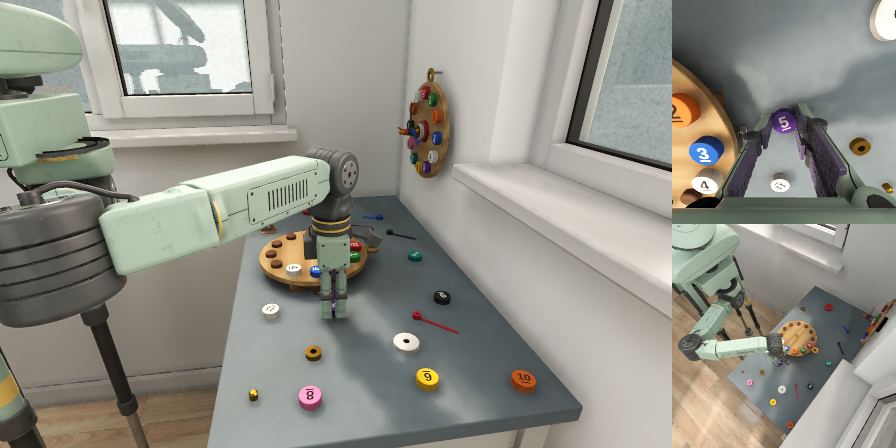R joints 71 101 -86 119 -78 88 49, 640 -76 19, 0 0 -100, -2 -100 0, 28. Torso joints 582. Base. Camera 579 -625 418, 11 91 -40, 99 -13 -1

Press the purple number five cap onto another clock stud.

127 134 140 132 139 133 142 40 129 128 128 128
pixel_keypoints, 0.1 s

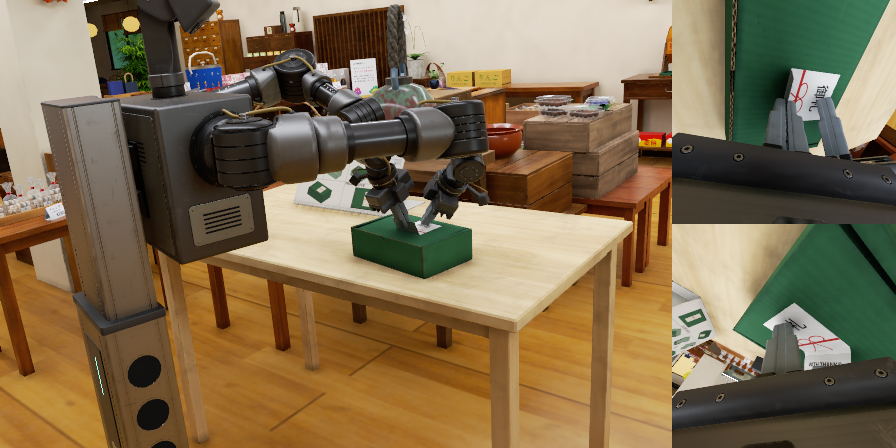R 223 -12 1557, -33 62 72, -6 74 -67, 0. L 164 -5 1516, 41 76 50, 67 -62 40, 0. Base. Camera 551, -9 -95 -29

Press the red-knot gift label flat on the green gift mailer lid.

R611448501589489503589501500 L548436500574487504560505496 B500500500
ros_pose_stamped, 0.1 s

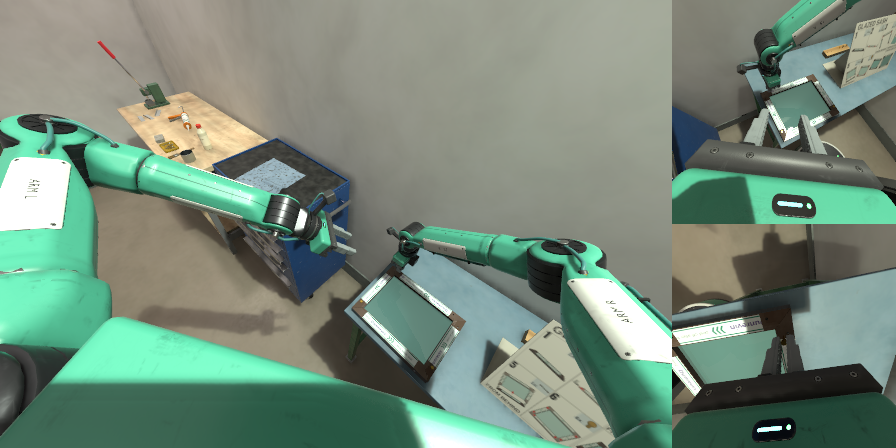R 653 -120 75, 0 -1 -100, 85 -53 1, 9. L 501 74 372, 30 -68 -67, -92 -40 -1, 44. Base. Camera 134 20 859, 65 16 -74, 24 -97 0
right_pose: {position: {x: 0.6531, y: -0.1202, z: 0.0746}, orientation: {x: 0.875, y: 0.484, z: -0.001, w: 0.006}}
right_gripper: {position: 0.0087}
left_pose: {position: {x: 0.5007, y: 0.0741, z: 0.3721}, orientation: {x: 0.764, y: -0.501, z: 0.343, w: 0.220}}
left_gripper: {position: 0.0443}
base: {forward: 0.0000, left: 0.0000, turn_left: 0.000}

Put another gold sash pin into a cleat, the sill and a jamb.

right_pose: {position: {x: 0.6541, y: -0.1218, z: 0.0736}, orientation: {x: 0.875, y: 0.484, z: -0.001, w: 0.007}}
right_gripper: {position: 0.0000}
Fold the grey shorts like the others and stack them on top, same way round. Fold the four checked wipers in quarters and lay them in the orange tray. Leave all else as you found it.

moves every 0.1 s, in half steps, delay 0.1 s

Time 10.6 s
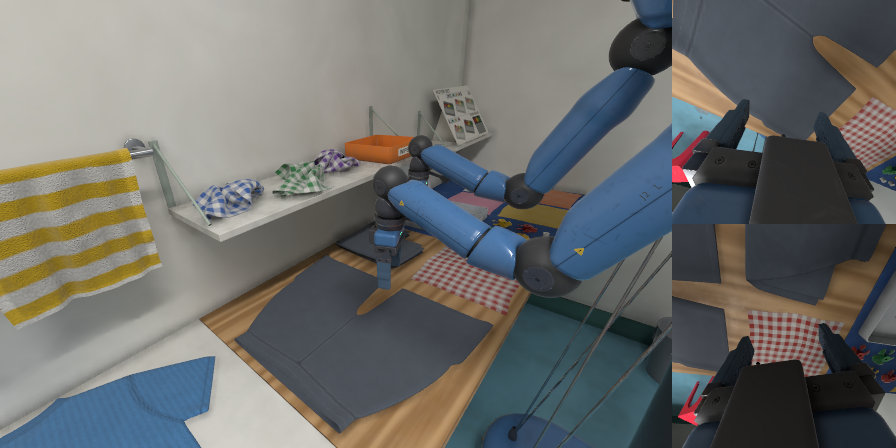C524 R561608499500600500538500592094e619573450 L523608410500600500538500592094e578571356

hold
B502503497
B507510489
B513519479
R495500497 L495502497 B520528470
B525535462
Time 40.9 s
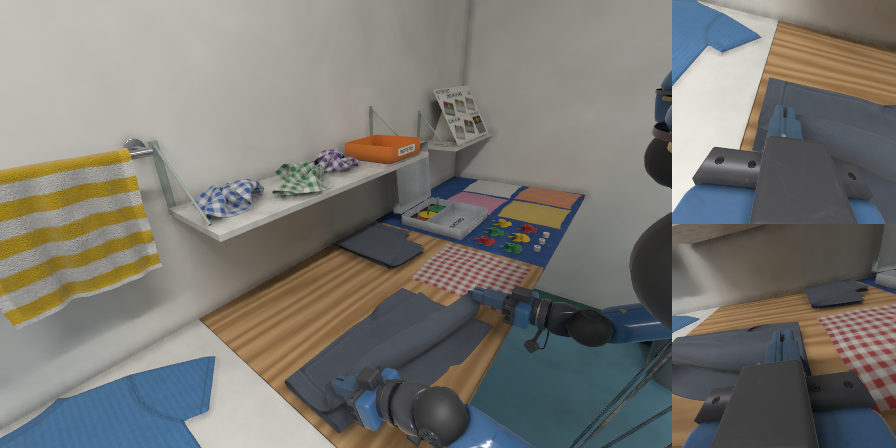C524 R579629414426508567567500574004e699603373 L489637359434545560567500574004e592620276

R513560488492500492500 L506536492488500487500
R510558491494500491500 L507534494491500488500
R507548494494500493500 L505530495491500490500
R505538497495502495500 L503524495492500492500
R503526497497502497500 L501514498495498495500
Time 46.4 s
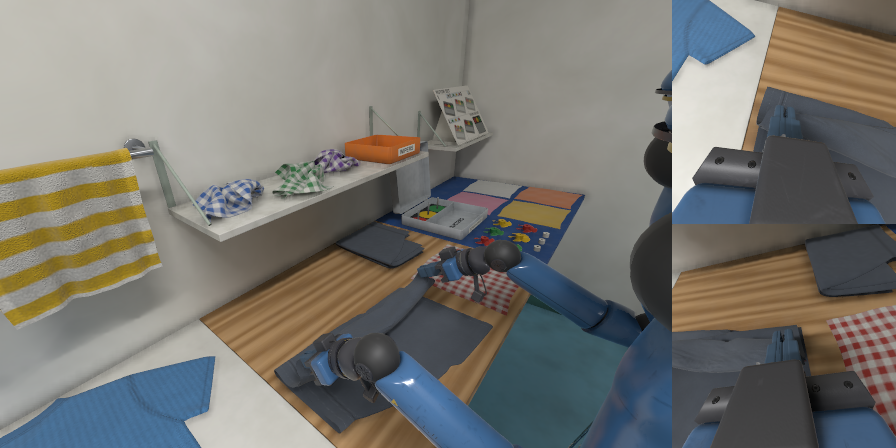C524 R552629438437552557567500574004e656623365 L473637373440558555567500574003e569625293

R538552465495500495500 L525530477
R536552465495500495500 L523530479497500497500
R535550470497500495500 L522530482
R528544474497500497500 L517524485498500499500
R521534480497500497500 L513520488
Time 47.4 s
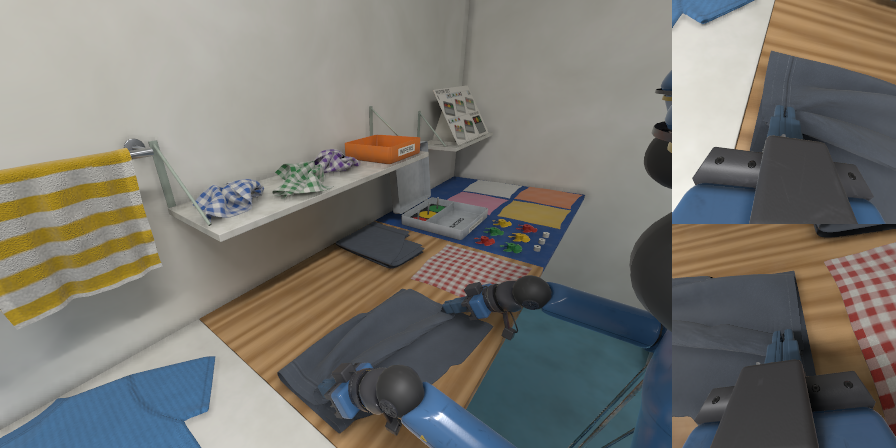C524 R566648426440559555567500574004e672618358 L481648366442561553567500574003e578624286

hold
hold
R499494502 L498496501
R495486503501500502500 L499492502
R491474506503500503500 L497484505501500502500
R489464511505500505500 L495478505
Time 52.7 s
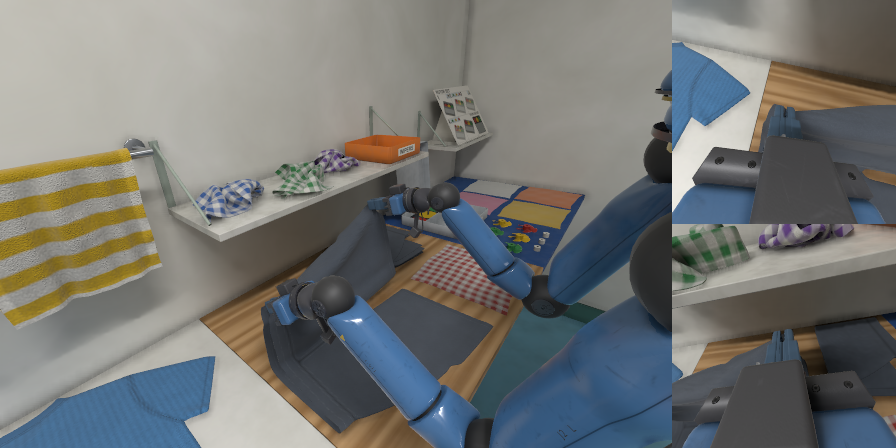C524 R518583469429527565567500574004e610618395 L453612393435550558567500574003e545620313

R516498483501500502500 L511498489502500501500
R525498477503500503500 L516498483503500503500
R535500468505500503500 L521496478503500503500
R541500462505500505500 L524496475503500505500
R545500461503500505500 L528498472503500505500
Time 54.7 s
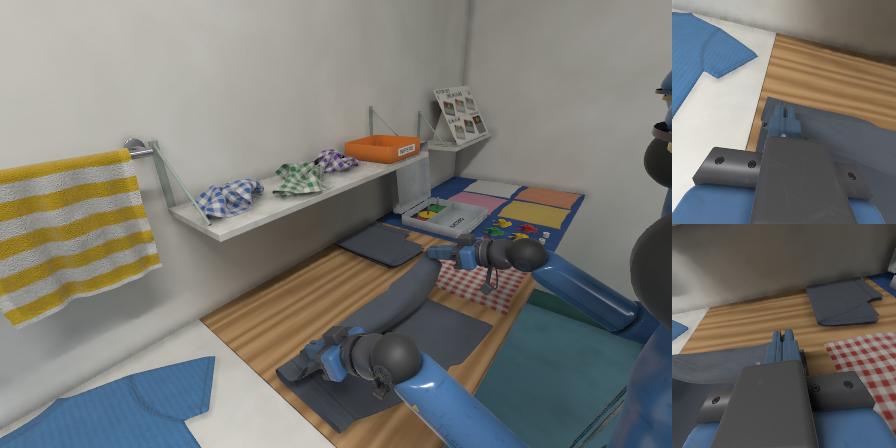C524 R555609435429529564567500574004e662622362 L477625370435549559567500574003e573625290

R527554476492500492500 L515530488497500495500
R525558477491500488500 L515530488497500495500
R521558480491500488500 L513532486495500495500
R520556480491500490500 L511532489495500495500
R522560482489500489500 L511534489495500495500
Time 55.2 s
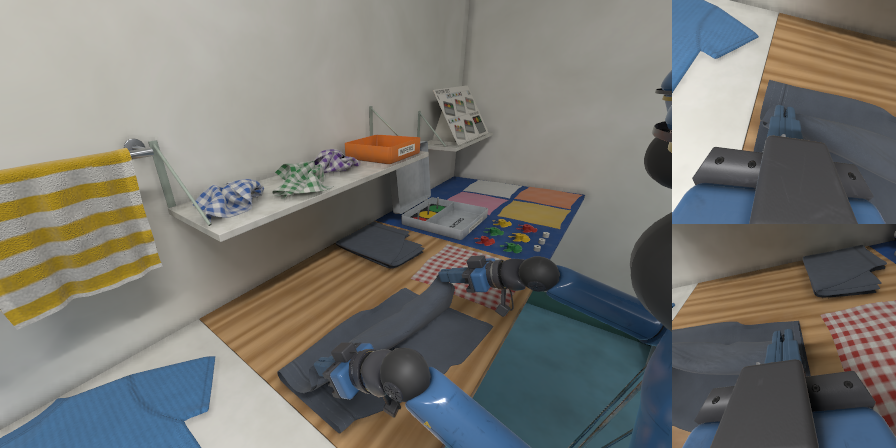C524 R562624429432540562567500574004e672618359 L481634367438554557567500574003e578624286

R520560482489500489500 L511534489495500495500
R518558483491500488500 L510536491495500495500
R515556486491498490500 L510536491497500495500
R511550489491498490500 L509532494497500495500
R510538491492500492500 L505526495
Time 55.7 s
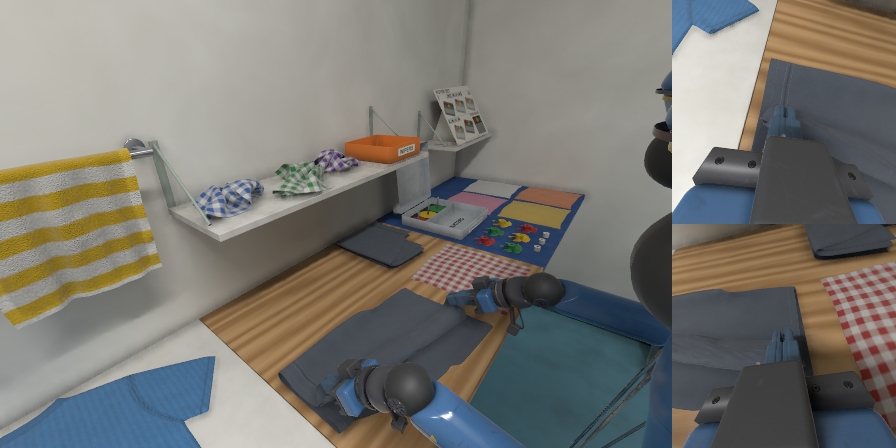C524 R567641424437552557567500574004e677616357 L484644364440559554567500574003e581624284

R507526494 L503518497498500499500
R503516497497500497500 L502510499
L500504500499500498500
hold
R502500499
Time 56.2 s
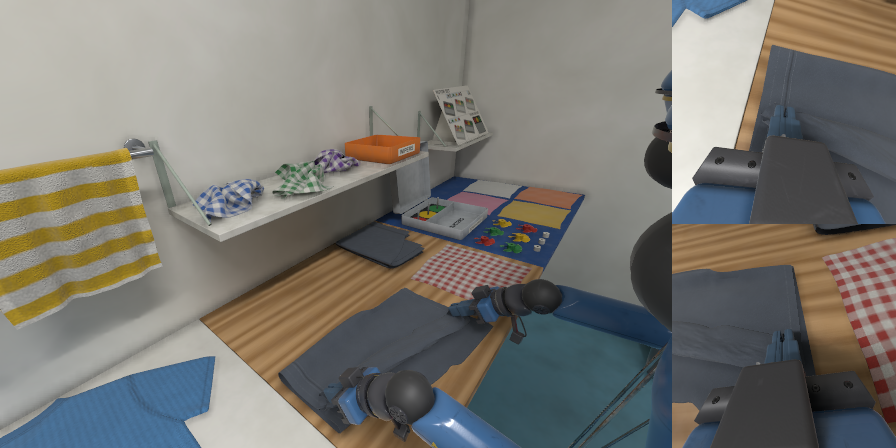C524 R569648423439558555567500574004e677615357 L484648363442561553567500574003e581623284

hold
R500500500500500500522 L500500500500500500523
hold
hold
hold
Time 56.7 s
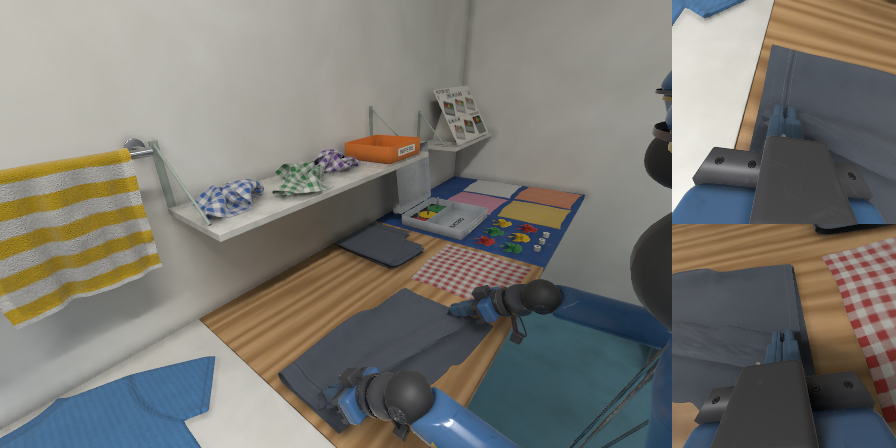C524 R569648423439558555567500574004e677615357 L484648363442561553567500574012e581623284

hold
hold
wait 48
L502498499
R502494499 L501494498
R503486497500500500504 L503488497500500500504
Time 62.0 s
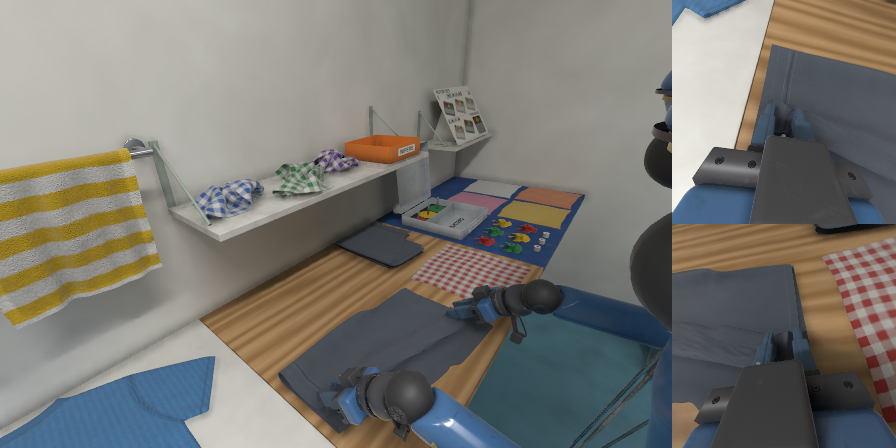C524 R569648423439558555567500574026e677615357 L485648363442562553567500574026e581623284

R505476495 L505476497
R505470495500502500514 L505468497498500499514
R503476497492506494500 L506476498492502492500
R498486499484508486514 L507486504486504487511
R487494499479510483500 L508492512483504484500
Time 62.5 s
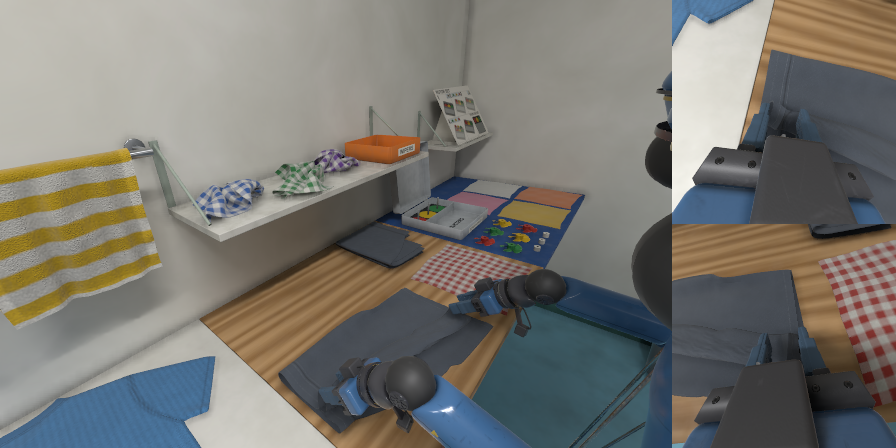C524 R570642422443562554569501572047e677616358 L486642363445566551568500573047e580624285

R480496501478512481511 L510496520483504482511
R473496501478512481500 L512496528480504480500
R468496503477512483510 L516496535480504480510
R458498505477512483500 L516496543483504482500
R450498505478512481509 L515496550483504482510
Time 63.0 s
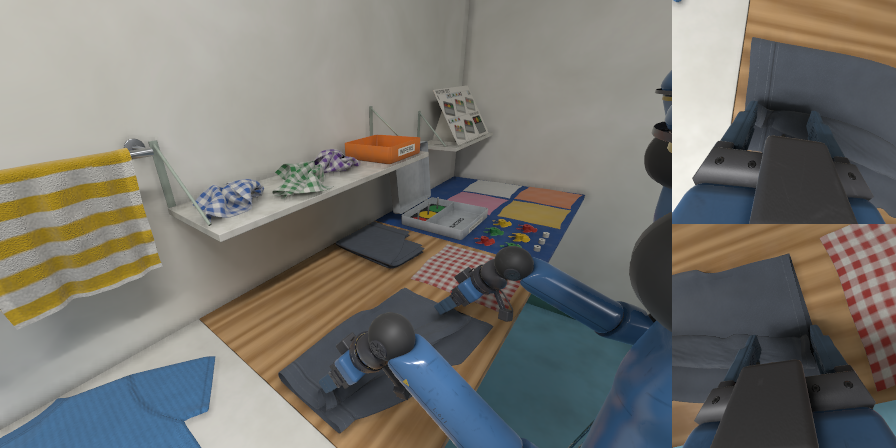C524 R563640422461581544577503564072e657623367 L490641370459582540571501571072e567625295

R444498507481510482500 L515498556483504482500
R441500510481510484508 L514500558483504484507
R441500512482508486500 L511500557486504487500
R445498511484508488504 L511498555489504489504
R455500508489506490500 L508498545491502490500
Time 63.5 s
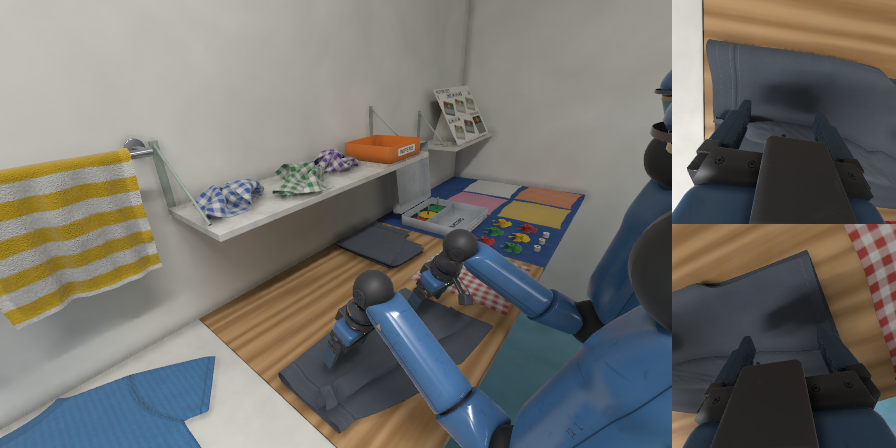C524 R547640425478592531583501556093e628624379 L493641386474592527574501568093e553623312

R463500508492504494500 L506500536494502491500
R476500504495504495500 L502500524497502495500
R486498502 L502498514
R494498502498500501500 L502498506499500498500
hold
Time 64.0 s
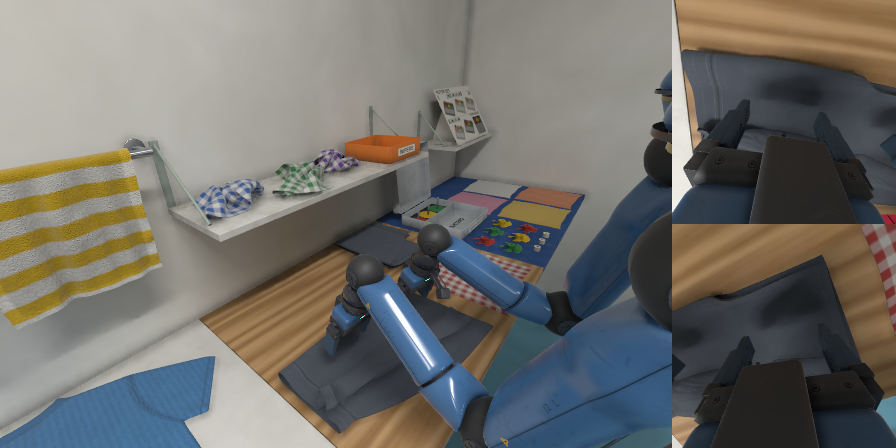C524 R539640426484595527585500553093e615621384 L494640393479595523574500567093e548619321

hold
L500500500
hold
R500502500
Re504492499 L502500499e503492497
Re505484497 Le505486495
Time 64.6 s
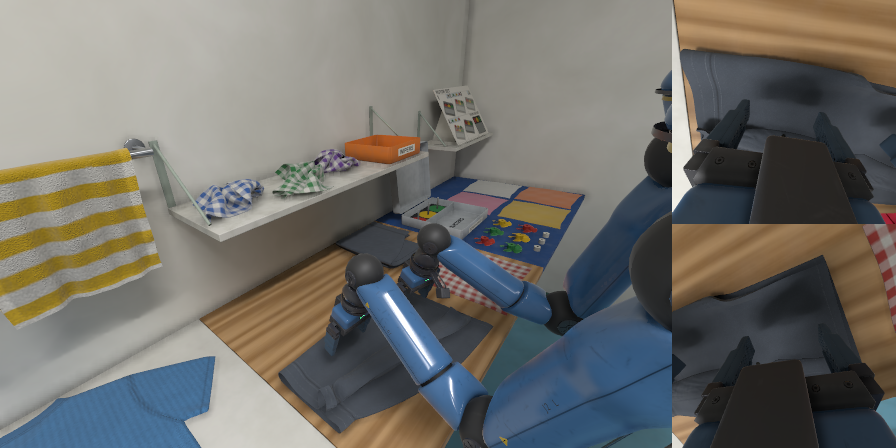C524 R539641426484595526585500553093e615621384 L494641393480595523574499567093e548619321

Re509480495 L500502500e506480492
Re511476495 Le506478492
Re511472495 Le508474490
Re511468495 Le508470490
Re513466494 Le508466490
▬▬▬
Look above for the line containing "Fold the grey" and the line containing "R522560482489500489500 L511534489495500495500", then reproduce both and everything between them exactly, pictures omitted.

Fold the grey shorts like the others and stack them on top, same way round. Fold the four checked wipers in quarters and lay them in the orange tray. Leave all else as you found it.

moves every 0.1 s, in half steps, delay 0.1 s

Time 10.6 s
C524 R561608499500600500538500592094e619573450 L523608410500600500538500592094e578571356

hold
B502503497
B507510489
B513519479
R495500497 L495502497 B520528470
B525535462
Time 40.9 s
C524 R579629414426508567567500574004e699603373 L489637359434545560567500574004e592620276

R513560488492500492500 L506536492488500487500
R510558491494500491500 L507534494491500488500
R507548494494500493500 L505530495491500490500
R505538497495502495500 L503524495492500492500
R503526497497502497500 L501514498495498495500
Time 46.4 s
C524 R552629438437552557567500574004e656623365 L473637373440558555567500574003e569625293

R538552465495500495500 L525530477
R536552465495500495500 L523530479497500497500
R535550470497500495500 L522530482
R528544474497500497500 L517524485498500499500
R521534480497500497500 L513520488
Time 47.4 s
C524 R566648426440559555567500574004e672618358 L481648366442561553567500574003e578624286

hold
hold
R499494502 L498496501
R495486503501500502500 L499492502
R491474506503500503500 L497484505501500502500
R489464511505500505500 L495478505
Time 52.7 s
C524 R518583469429527565567500574004e610618395 L453612393435550558567500574003e545620313

R516498483501500502500 L511498489502500501500
R525498477503500503500 L516498483503500503500
R535500468505500503500 L521496478503500503500
R541500462505500505500 L524496475503500505500
R545500461503500505500 L528498472503500505500
Time 54.7 s
C524 R555609435429529564567500574004e662622362 L477625370435549559567500574003e573625290

R527554476492500492500 L515530488497500495500
R525558477491500488500 L515530488497500495500
R521558480491500488500 L513532486495500495500
R520556480491500490500 L511532489495500495500
R522560482489500489500 L511534489495500495500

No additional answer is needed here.